There have been many research papers on GPU compression algorithms and implementations but no library has existed, until now. In this post, we introduce NVIDIA nvcomp, a new core NVIDIA library with API actions for the efficient compression and decompression of data on the GPU. This library provides easy-to-use methods to compress and decompress buffers on the GPU using various parallel compression methods.

## Example of a communication-limited application

To showcase the benefits of nvcomp, here’s a simple all-gather micro-benchmark. The all-gather pattern (Figure 1) is a common pattern in applications that require duplicating data across many devices or GPUs. Imagine loading a large dataset into K GPUs’ memories, from CPU memory (K=3 in Figure 1). The naive way would be to copy the whole dataset K times over PCIe, so that every GPU has a copy.

A better approach is to split the dataset into K pieces (orange, green, and blue in Figure 1), and send one piece to each GPU, and then let them gather the remaining K-1 pieces without using the CPU. When the GPU interconnect is slow (PCIe, Ethernet, or InfiniBand), fast compression and decompression on the GPU lets you send less data over the wires and improve the performance.
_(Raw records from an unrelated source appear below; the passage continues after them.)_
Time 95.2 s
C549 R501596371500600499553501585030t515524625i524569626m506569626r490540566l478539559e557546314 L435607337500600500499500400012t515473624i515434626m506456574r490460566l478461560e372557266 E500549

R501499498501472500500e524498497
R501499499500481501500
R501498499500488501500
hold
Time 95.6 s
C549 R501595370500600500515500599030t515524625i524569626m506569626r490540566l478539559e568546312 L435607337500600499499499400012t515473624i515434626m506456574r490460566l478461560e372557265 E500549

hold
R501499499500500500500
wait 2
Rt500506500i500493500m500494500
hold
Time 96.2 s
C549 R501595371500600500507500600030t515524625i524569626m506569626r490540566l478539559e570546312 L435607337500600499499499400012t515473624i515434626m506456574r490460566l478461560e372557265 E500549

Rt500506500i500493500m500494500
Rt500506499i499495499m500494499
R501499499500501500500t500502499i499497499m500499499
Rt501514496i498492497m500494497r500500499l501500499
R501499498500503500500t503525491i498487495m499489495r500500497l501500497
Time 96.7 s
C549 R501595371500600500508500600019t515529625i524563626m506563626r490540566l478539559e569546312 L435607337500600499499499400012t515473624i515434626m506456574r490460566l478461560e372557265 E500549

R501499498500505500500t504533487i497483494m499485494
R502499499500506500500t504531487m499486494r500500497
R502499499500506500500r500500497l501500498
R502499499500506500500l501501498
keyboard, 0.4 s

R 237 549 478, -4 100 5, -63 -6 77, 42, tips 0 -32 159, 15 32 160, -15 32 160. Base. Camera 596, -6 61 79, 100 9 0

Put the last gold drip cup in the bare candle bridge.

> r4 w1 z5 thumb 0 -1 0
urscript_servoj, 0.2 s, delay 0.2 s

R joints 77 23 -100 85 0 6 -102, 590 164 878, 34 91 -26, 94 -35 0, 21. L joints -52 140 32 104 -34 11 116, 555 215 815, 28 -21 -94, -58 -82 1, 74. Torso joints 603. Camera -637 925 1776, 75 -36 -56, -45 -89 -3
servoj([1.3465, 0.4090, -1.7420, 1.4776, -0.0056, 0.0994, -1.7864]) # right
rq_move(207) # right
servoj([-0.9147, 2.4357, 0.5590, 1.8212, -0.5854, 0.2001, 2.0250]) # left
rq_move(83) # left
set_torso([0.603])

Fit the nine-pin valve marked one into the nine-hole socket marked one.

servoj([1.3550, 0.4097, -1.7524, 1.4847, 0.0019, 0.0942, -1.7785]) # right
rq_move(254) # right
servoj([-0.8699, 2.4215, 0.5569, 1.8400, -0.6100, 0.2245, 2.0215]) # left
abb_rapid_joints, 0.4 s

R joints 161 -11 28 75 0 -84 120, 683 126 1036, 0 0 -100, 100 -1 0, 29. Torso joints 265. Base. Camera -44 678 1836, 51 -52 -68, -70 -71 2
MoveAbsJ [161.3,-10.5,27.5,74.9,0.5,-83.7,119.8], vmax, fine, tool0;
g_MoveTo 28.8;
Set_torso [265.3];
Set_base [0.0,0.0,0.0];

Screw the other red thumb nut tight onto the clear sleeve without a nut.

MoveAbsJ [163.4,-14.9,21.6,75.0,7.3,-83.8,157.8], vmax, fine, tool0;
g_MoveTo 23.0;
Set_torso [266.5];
Figure 2 shows what the application would look like with GPU compression enabled.

For the testing platform, we selected an AWS g4dn.12xlarge instance with 4x T4s connected over PCIe. There are a couple of reasons for choosing this platform:

• GPU-to-GPU bandwidth is PCIe limited.
• We can stay within one node and don’t need to introduce APIs for multi-node communications.

Even though we’re showing an example application running on a single node, the same communication bottleneck would show up in many multi-node applications, and GPU compression can be easily applied in the same way.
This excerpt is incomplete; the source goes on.